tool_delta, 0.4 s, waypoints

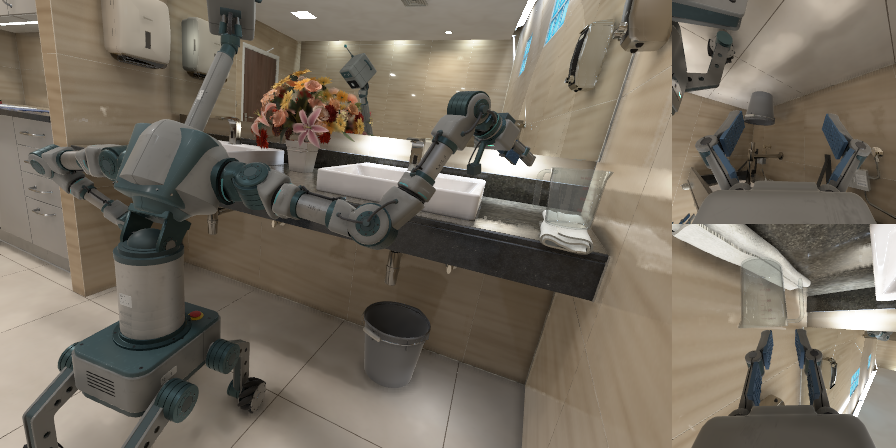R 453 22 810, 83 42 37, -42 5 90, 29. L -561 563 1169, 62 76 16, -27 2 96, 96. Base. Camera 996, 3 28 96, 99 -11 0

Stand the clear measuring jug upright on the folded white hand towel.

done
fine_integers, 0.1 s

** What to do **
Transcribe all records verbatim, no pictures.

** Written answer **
tool_delta, 0.4 s, waypoints

R 453 22 810, 83 42 37, -42 5 90, 29. L -561 563 1169, 62 76 16, -27 2 96, 96. Base. Camera 996, 3 28 96, 99 -11 0

Stand the clear measuring jug upright on the folded white hand towel.

done
fine_integers, 0.1 s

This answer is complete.